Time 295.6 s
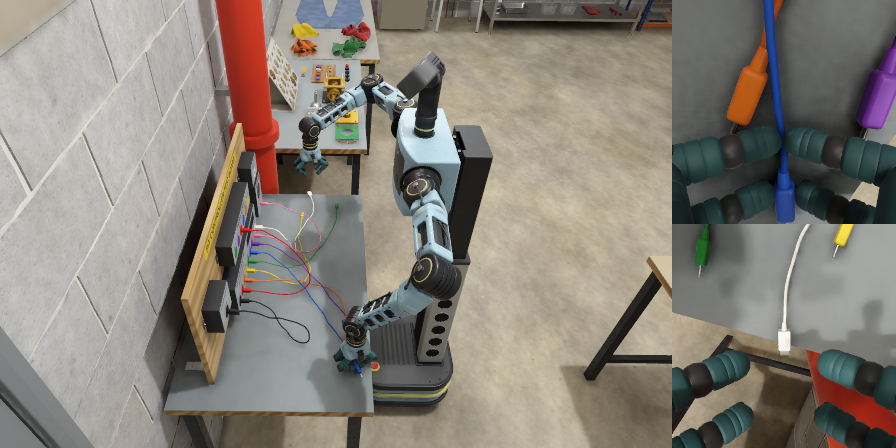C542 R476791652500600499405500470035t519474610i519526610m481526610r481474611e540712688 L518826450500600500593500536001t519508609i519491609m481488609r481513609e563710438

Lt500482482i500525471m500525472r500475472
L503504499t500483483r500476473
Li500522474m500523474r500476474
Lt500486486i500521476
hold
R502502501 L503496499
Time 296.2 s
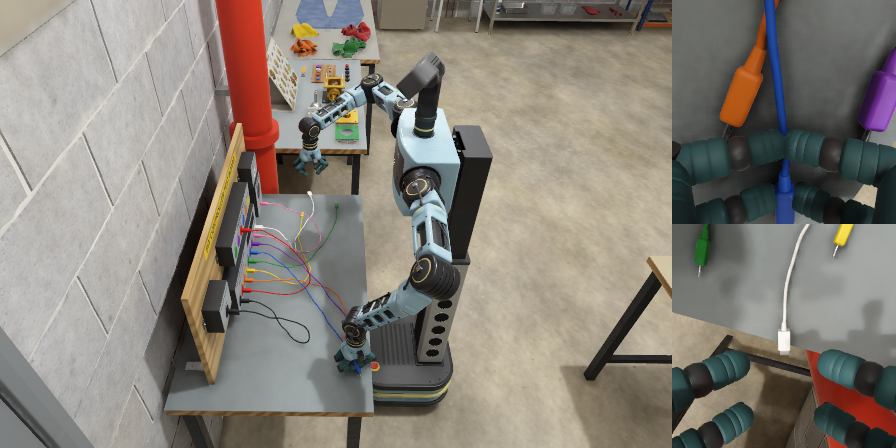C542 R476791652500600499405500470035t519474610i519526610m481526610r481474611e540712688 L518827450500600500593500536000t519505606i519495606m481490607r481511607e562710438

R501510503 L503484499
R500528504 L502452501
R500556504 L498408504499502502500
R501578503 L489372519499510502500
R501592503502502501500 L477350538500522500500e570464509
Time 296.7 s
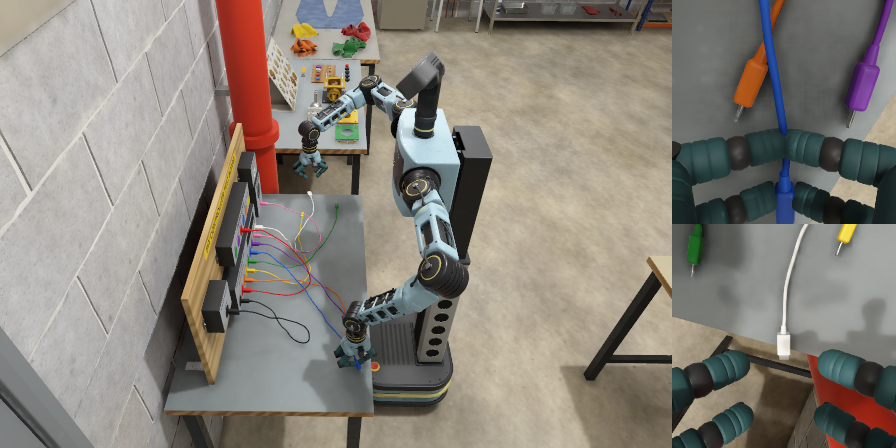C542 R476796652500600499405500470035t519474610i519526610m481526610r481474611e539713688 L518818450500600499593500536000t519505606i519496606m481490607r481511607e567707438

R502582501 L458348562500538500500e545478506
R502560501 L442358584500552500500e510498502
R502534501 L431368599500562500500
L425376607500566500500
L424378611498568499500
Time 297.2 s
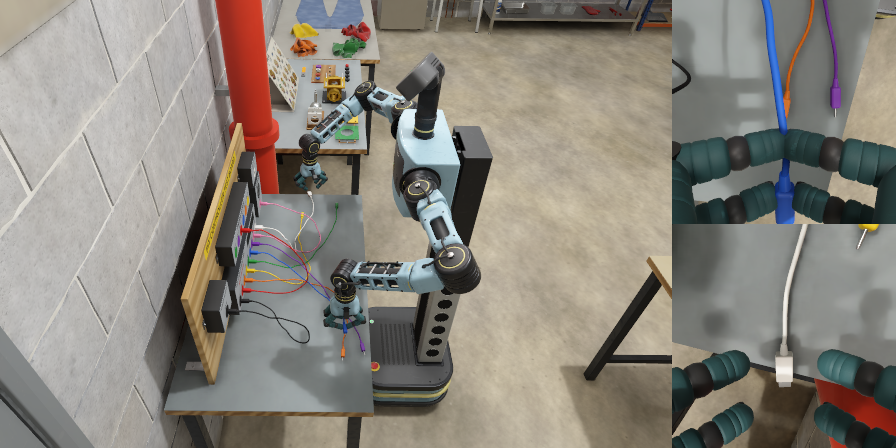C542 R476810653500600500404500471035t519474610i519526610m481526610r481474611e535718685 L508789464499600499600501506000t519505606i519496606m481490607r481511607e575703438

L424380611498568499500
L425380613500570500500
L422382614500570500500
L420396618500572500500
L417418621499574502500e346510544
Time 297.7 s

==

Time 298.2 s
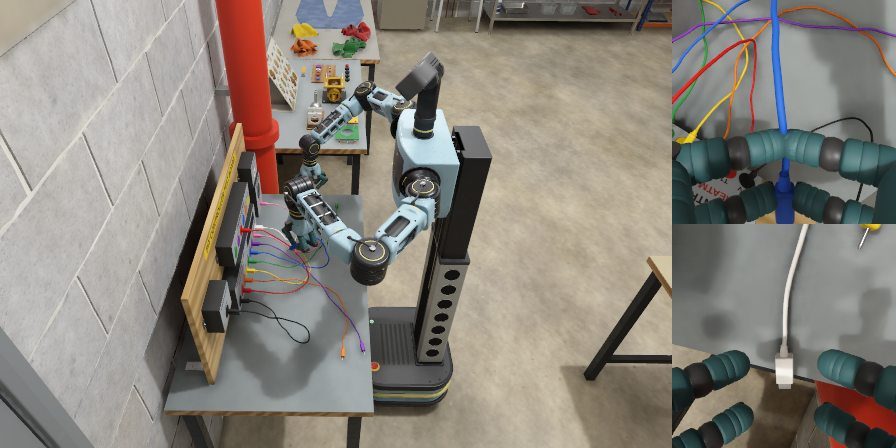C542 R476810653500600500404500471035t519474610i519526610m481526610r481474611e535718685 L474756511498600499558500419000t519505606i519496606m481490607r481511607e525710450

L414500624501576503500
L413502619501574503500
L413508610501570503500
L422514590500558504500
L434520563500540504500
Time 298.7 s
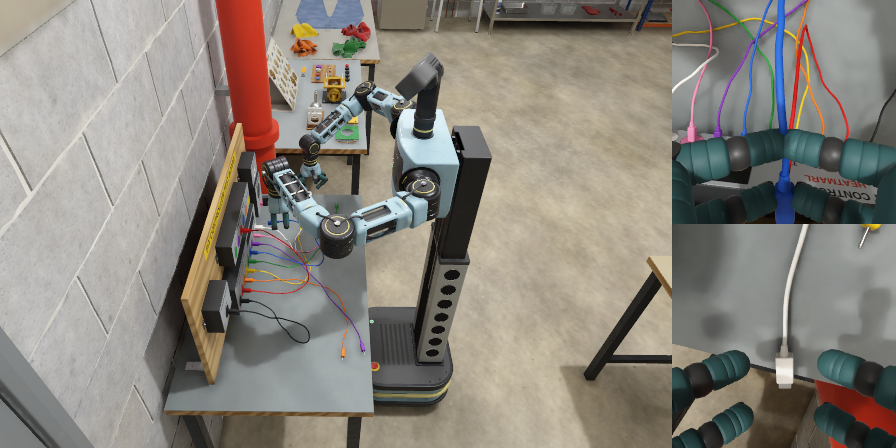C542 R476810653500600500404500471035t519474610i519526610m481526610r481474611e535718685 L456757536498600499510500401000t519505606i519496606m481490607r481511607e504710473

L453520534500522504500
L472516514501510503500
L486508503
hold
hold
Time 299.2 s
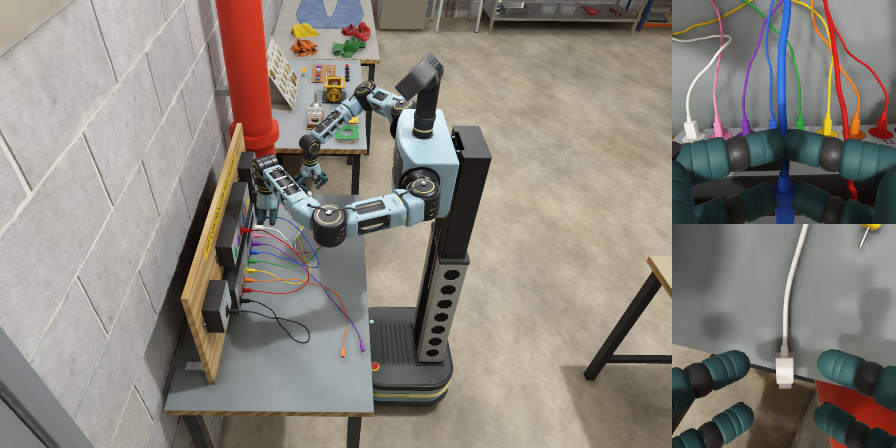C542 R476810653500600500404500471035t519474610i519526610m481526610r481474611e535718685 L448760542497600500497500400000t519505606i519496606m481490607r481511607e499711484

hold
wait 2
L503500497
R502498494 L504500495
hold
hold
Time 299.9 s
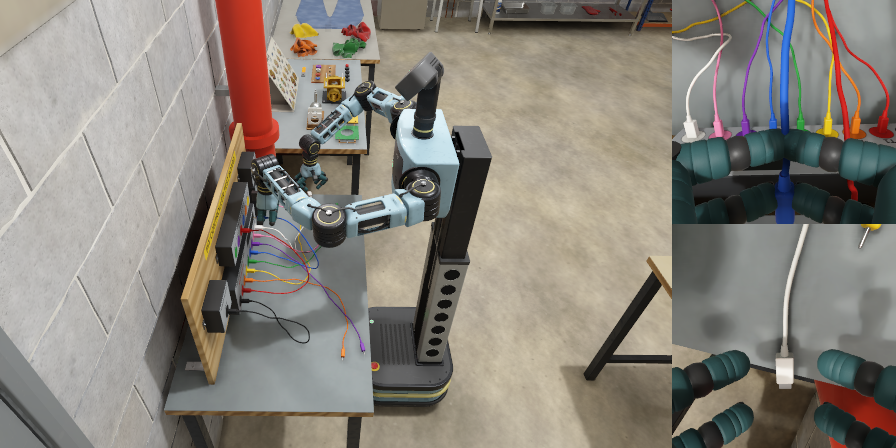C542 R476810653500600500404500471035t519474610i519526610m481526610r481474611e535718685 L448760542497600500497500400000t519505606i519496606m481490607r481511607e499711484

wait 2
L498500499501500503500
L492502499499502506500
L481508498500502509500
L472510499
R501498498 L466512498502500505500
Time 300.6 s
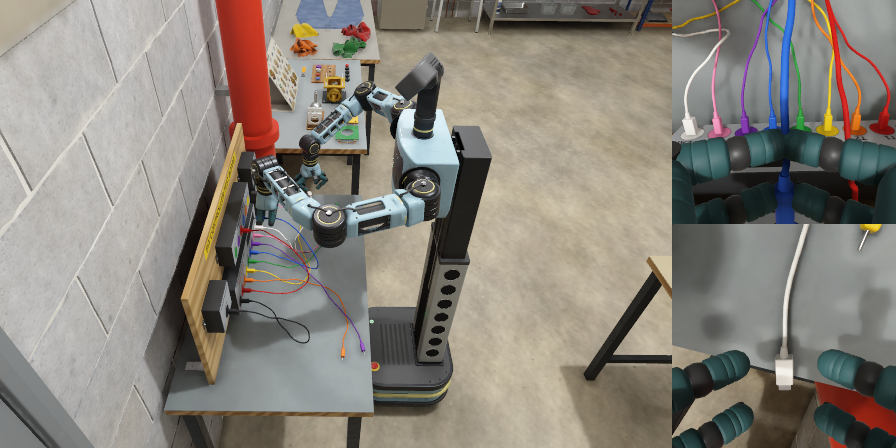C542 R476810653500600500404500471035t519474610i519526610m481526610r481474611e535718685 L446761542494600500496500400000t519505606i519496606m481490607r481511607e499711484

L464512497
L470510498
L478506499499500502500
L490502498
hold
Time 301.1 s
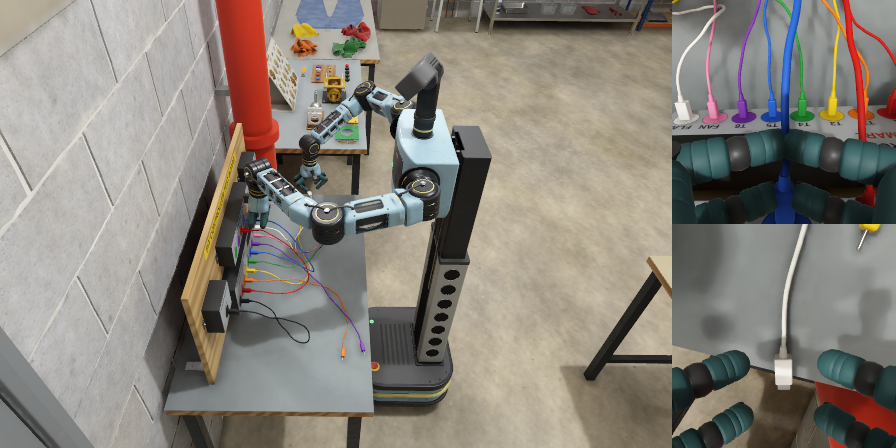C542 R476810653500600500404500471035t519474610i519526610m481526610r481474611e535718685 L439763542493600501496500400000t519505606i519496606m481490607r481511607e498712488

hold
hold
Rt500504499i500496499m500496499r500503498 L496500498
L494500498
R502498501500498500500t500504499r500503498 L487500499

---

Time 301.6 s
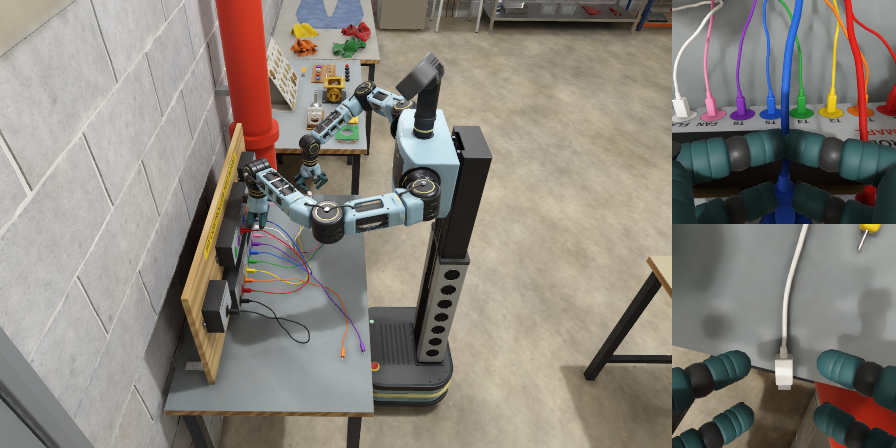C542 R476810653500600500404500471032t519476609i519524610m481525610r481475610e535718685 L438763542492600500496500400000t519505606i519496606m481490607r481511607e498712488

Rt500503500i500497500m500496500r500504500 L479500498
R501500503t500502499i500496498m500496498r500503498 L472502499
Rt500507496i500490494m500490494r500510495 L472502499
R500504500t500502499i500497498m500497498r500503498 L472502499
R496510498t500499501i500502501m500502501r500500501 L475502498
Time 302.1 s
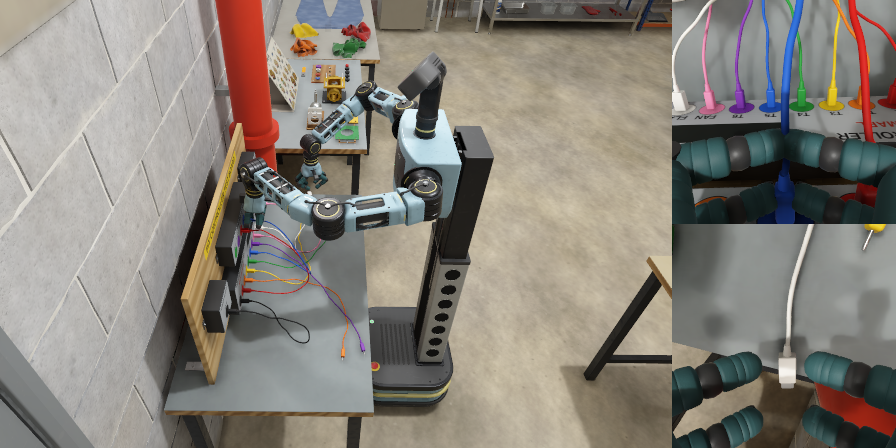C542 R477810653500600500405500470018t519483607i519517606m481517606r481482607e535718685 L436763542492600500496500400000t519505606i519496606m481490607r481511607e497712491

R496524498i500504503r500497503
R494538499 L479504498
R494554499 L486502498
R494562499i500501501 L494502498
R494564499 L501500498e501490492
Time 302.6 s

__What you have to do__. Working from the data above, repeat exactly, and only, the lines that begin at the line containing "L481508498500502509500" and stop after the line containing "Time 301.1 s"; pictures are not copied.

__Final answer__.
L481508498500502509500
L472510499
R501498498 L466512498502500505500
Time 300.6 s
C542 R476810653500600500404500471035t519474610i519526610m481526610r481474611e535718685 L446761542494600500496500400000t519505606i519496606m481490607r481511607e499711484

L464512497
L470510498
L478506499499500502500
L490502498
hold
Time 301.1 s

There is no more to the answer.